I walked to the car and sat in the dark. When he finally came out, he brought a shield instead of comfort.

“Are you okay?”

“I’m in pain,” I said. “And I don’t fancy sitting there being uncomfortable while you two have a private chat. It’s rude.”

The explosion was instantaneous. He screamed, calling me irrational. Crazy. He defended his “need” to talk to Paelah with a ferocity he never once showed for my comfort. He pulled out of the driveway too fast. “You’ve done this, mate. This is all you. We’re done.”

I turned my face to the window. I didn’t argue. There’s a moment in every unravelling where you stop trying to hold the threads together. You just let them fall.

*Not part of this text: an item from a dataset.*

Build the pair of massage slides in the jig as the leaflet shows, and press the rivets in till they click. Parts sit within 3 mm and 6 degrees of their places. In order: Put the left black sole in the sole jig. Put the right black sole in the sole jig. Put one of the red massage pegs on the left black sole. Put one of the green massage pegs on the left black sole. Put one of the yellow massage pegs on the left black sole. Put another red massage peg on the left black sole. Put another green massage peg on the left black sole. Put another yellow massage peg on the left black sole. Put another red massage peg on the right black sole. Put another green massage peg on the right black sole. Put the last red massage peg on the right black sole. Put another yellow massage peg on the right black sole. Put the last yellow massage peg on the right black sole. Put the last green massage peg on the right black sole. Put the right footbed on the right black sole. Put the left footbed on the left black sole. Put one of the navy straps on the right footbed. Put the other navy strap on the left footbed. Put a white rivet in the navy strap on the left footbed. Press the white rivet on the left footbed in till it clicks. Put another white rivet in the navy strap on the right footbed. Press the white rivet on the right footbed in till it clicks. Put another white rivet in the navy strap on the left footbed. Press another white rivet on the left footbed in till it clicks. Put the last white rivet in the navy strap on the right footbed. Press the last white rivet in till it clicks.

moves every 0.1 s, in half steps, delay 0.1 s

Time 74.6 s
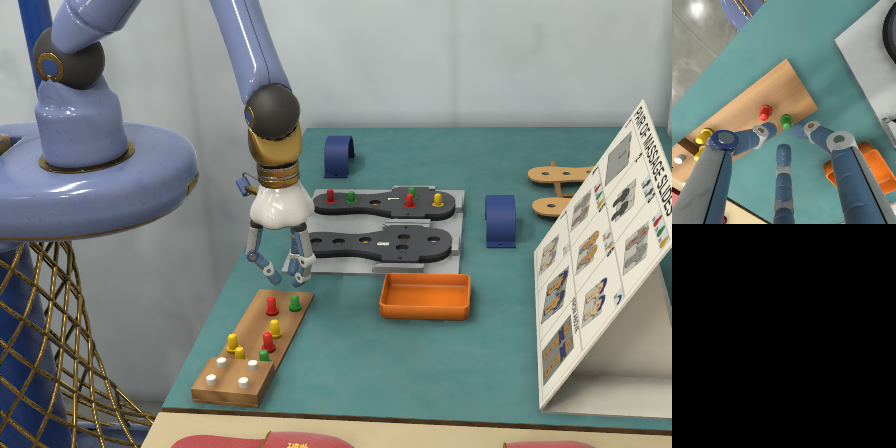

He slammed the brakes at a junction. “You can go this way,” he snapped, pointing left, “or that way,” pointing right. I stared at him, genuinely confused. He didn’t explain. He simply cut the wheel hard, swerving across the opposing lane as the tyres shrieked. He dropped me at the house we’d spent the day painting—the house I was locked out of. He knew the drive to Evergreen Cove was long and dangerous in the dark. He didn't care. He sped off, tyres skidding on a strip of road where children and wildlife play.

The drive to Evergreen Cove was sixty minutes of pure terror. CRPS flared like a biological wildfire. But beneath the agony, clarity arrived. He didn’t care that I was in pain, or locked out, or that my vision was blurring. He cared about winning. He cared about protecting his ego. And I had been shrinking myself to make room for that.

Forty-five minutes in, my phone buzzed: Babe we had plans for tomorrow.

Plans. As if plans could erase the screaming. As if plans could erase the smirk. Almost. Almost cared. Almost tried. Almost loved. Almost is never enough.

The lights of Evergreen Cove appeared—soft, warm, familiar. I wasn’t mourning him. I was mourning the parts of myself I had misplaced trying to make "almost" feel like enough. But I found her again—in the silence, in the pain, in the clarity.

I was the long-distance relationship that needed to come home. And I finally did.